Hier, an der Alten Donau, freuen sich vor allem SPÖ-Neumitglieder wie Wolfgang Maier mit Babler: kein roter Funktionär und ebenso kein Babler-Fan der ersten Stunde. Er sei der SPÖ kurzfristig beigetreten, um Doskozil bei der Mitgliederabstimmung zu verhindern und den Wiener Gemeinderat Nikolaus Kowall zu unterstützen, meint Maier. Dann verkündete Babler einen Tag vor Ende der Bewerbungsfrist sein Antreten, Kowall zog zurück. Und Wolfgang Maier?
Wurde bei Bablers Wahlkampfauftakt in Wien-Ottakring bekehrt. Inhaltlich hätte Babler „zu 90 Prozent“ die bekannte SPÖ-Programmatik erzählt. Was unterscheidet ihn also von Doskozil oder Rendi-Wagner. „Er sagt es, er lebt es, er bringt die SPÖ-Basics wahnsinnig glaubhaft hinüber“, sagt Maier. Wie viele andere Fans, teils vom Glück berauscht, glaubt er: Der nächste SPÖ-Chef heißt Andreas Babler.
Alle Wege führen zu Babler
Babler stand ohnehin bereits als insgeheimer Sieger fest.
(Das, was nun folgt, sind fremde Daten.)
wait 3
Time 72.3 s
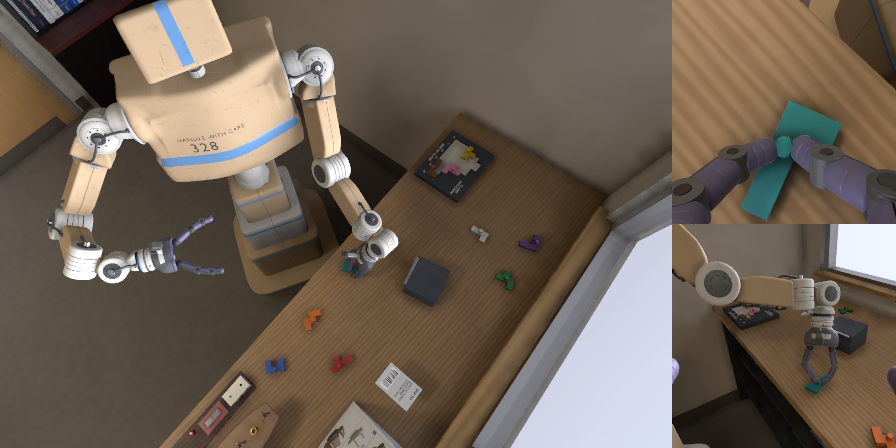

Sein Team zeigte sich in den vergangenen Wochen mehr als selbstbewusst, teils siegessicher. Begründung: Bei Bablers Tour-Events seien mitnichten nur jüngere, linke Akademiker zugegen, sondern ebenso viele altgediente rote Mitglieder. Sie behielten recht. Auch Montagabend betont Babler gegenüber dem KURIER, dass sich seine Kampagne von jener der anderen Kandidaten deutlich abgehoben habe. Das sei der ausschlaggebende Grund gewesen, warum der das Feld von hinten habe aufrollen können.
Ist der Traiskirchner also nicht nur der "hochstilisierte Pseudoheld einer Wiener Twitterblase"? So fasste Politikwissenschaftler Peter Filzmaier das Phänomen Babler zuletzt wenig schmeichelhaft in der ZiB2 zusammen.
Sprung auf größere Bühnen
Tatsächlich: Bisher trat Babler vor allem als Lokalpolitiker in Erscheinung. In Traiskirchen wurde er 1995 Gemeinderat, war ab 2007 Stadtrat und ist seit 2014 Bürgermeister. Dort – und deshalb wurde Babler mit der Flüchtlingswelle 2015 auch über die Stadtgrenzen hinaus bekannt – gibt es seit 1992 eines der größten Asyl-Aufnahmezentren Österreichs. Das Zentrum war teil heillos überfüllt. Babler gab dem Bund die Schuld und setzte sich demonstrativ gegen Masseneinrichtungen für Flüchtlinge ein. Das Resultat: 72 Prozent der Traiskirchner wählten ihn 2020 wieder.
Im Niederösterreich-Wahlkampf sammelte Babler vom letzten Listenplatz aus 21.000 Vorzugsstimmen. Damit verfehlte er das insgeheime Ziel, vor SPÖ-Spitzenkandidat Franz Schnabl zu landen, der 24.000 Stimmen erhielt. Aber: Es genügte locker, dass die SPÖ NÖ dem Rebell Babler einen Sitz im Bundesrat zugestand.
Das zusätzliche Gehalt spendet Babler nun der Volkshilfe. Vielleicht auch ein Signal der Wiedergutmachung? Von 2014 bis 2016 zahlte sich Babler als Bürgermeister – und Leiter seiner eigenen Stabstelle – ein doppeltes Gehalt aus. Nicht illegal, aber auch keine "Politik von unten", mit der er nun wirbt.
Ideologische Verortung
Apropos Politik von unten: Warum ist Babler im sozialistischen SPÖ-Flügel überhaupt so beliebt? Anfang der 2000er-Jahre, in seiner Zeit in der Sozialistischen Jugend (SJ), etablierte sich Babler als Vertreter der sozialistischen "Stamokap"-Bewegung – "Staatsmonopolistischer Kapitalismus". Verkürzt beschreibt die Theorie die Endphase des Kapitalismus und wie dieser überwunden werden kann. Wladimir Iljitsch Lenin, Begründer der Sowjetunion, gilt als zentraler Vordenker. Schon deshalb kommt es nicht überraschend, dass Babler auch sozialistische bis kommunistische Gruppen wie die Sozialistische Linkspartei unterstützen – die sich eigentlich von der Sozialdemokratie losgesagt haben.
Babler bedauerte in den 1990ern den Zerfall Jugoslawiens und liebäugelte noch bis vor wenigen Jahren mit dem EU-Austritt. Allesamt Positionierungen, von denen sich Babler mittlerweile klar distanziert.